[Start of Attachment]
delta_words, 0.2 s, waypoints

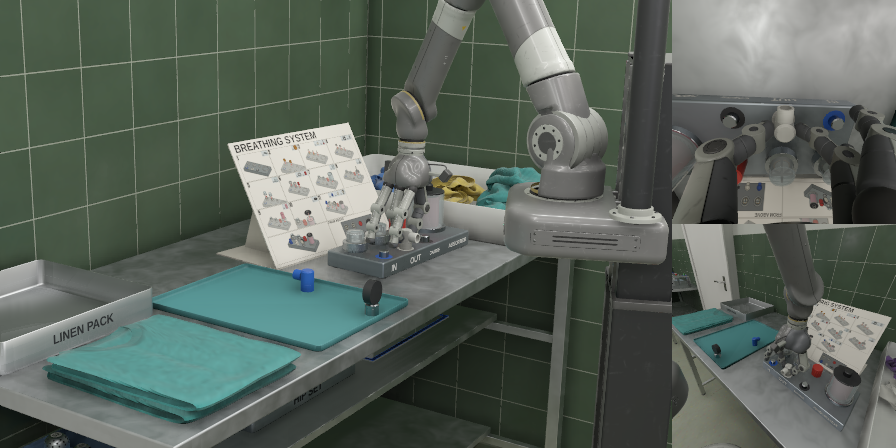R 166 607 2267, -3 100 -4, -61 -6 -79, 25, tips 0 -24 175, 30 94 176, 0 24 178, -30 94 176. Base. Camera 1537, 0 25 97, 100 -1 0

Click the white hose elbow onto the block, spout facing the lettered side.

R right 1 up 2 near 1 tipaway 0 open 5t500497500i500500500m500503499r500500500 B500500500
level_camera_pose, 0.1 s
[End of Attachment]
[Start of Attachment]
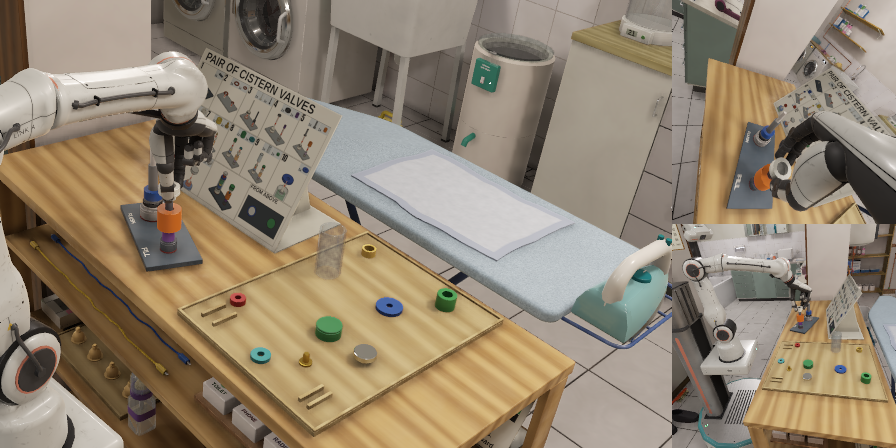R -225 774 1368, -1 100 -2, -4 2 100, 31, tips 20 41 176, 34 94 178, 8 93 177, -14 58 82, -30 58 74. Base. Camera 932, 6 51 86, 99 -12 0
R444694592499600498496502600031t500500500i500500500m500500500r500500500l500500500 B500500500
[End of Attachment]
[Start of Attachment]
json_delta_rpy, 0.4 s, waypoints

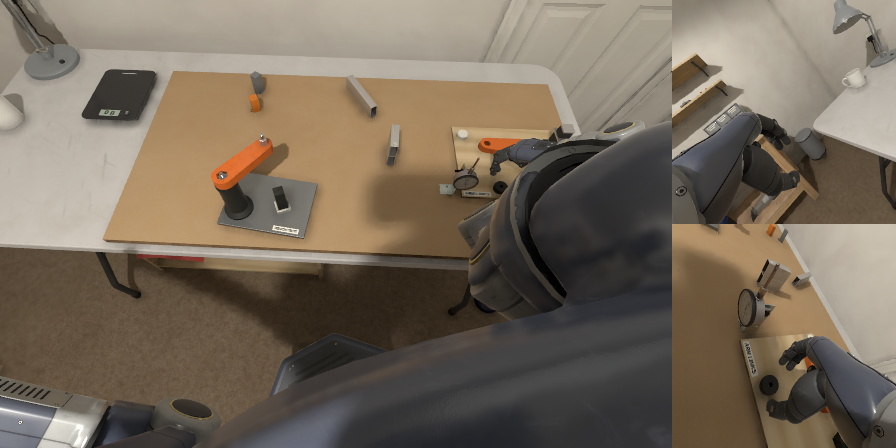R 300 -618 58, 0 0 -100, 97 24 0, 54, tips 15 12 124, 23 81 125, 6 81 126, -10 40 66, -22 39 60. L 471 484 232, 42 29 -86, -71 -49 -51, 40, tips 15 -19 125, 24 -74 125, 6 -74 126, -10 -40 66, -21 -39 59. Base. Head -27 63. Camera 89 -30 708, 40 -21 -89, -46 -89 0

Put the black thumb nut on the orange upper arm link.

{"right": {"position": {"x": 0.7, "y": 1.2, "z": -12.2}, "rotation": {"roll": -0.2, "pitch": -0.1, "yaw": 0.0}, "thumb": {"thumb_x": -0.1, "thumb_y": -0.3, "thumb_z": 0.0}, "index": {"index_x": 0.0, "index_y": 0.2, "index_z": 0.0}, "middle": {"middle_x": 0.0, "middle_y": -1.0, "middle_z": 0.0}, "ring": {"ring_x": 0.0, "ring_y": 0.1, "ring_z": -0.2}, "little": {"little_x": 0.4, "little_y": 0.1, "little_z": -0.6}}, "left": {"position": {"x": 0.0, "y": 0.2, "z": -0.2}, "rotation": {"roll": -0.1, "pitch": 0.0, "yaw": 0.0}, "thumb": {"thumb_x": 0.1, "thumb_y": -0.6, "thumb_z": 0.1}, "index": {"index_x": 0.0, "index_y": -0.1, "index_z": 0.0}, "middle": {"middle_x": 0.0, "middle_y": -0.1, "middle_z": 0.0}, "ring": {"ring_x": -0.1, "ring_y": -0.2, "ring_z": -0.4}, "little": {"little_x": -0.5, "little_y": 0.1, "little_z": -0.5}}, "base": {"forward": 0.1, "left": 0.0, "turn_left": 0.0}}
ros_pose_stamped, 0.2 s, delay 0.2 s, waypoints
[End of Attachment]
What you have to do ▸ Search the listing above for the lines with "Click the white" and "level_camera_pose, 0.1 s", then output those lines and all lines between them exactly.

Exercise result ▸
Click the white hose elbow onto the block, spout facing the lettered side.

R right 1 up 2 near 1 tipaway 0 open 5t500497500i500500500m500503499r500500500 B500500500
level_camera_pose, 0.1 s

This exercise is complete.